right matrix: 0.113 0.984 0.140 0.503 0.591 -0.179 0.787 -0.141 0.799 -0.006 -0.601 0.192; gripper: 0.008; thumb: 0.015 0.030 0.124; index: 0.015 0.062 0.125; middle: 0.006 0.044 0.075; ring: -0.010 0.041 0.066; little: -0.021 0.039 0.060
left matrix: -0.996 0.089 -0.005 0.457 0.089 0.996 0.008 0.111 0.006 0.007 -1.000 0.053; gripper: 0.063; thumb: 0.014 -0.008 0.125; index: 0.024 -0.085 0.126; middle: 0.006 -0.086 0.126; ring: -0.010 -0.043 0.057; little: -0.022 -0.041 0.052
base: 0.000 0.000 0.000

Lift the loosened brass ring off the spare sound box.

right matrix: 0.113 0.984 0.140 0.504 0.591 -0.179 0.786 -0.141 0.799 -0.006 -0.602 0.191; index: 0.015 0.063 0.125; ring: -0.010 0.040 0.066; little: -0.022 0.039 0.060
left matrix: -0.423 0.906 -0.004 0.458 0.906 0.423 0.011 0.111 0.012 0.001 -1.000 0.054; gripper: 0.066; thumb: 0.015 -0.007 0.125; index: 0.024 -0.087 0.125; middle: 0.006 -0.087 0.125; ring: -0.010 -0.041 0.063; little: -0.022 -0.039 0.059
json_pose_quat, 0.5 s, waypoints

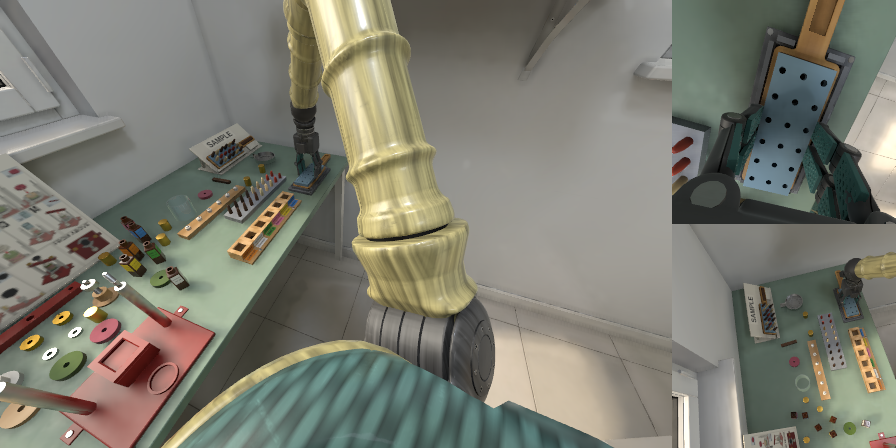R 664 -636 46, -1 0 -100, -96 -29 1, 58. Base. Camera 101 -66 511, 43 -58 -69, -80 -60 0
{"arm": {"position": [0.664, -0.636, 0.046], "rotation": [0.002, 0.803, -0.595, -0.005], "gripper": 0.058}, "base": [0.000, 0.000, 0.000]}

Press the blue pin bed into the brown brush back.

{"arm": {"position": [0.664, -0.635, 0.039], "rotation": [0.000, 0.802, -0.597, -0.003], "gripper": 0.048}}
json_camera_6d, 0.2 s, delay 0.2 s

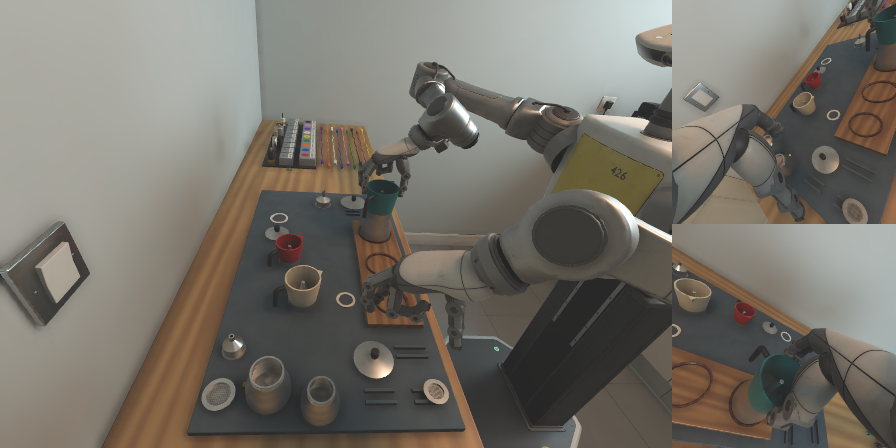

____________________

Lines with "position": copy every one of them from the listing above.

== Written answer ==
{"arm": {"position": [0.664, -0.636, 0.046], "rotation": [0.002, 0.803, -0.595, -0.005], "gripper": 0.058}, "base": [0.000, 0.000, 0.000]}
{"arm": {"position": [0.664, -0.635, 0.039], "rotation": [0.000, 0.802, -0.597, -0.003], "gripper": 0.048}}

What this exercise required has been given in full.